JAMES RIZIO, JR., BY HIS NEXT FRIEND, JAMES RIZIO, SR., AND JAMES RIZIO, SR., INDIVIDUALLY, PLAINTIFFS,
PUBLIC SERVICE ELECTRIC AND GAS COMPANY, DEFENDANT
On plaintiffs' motion for retaxation of costs.
For the motion, Vincent C. Duffy.
Contra, Henry H. Fryling and Henry J. Sorenson.
Before Justice Heher, at the Passaic Circuit.
[129 NJL Page 177]
The opinion of the court was delivered by
HEHER, J. The action is in tort for negligence in the operation of a motor vehicle. There was a verdict of $5,000 for the infant plaintiff and $1,000 for his father. Thereupon, the clerk taxed the costs at the rate laid down in R.S. 1937, 22:2-9. Defendant was allowed a rule to show cause why the awards should not be set aside as excessive; and, after argument, the trial judge directed that the rule be made absolute unless consents were given to the reduction of the first to $2,500 and the second to $500. The condition was fulfilled. The clerk taxed costs in favor of plaintiffs on the rule to show cause, without notice to defendant. On error the judgment entered on the verdict as thus reduced was affirmed. 128 N.J.L. 60.
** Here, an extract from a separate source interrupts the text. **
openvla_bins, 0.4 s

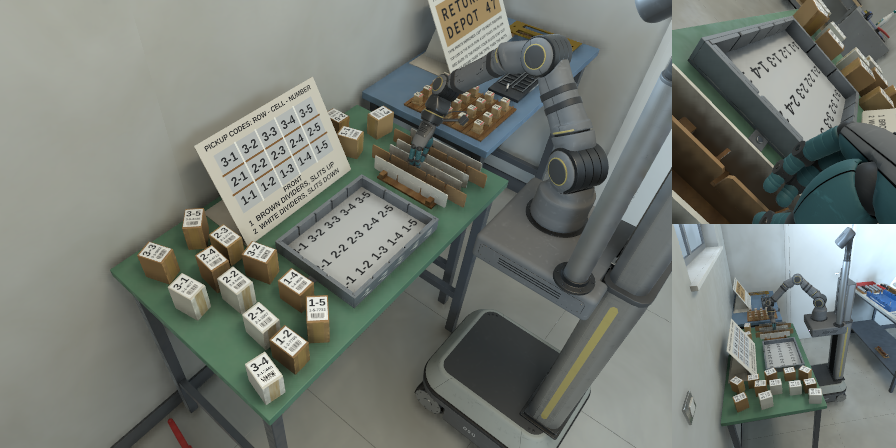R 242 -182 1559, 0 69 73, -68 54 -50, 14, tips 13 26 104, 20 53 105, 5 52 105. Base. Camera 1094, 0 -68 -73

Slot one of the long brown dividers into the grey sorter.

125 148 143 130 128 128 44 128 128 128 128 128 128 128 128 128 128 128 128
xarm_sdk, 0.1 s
And now, upon the coming down of the remittitur, plaintiffs move for the allowance of double costs, not only in the Court of Errors and Appeals, but in the Supreme Court on the judgment and on the rule to show cause. Defendant maintains that double costs are not recoverable, and that costs should be taxed in its favor on the rule to show cause.
Only ordinary costs are allowable on the judgment entered in the Supreme Court. The right to costs is a creature of statute; there is no such allowance at common law. Lehigh Valley Railroad Co. v. McFarland, 44 N.J.L. 674; Apperson v. Mutual Benefit Life Insurance Co., 38 Id. 388. The statute makes no provision for double costs on the entry of a judgment in the Supreme Court in the exercise of this particular original jurisdiction. Plaintiffs invoke section 22:2-9, supra. But that merely provides for the taxation of double costs "in error or on appeal in cases where appeal has superseded error, as otherwise provided by law." And section 2:27-385.3 directs that double costs shall be assessed against a person who shall sue out a writ of error, or take an appeal in any case in which appeal has superseded error, for reversal
[129 NJL Page 178]
of a judgment "given after any verdict in any court of record of this state," if the judgment shall be affirmed.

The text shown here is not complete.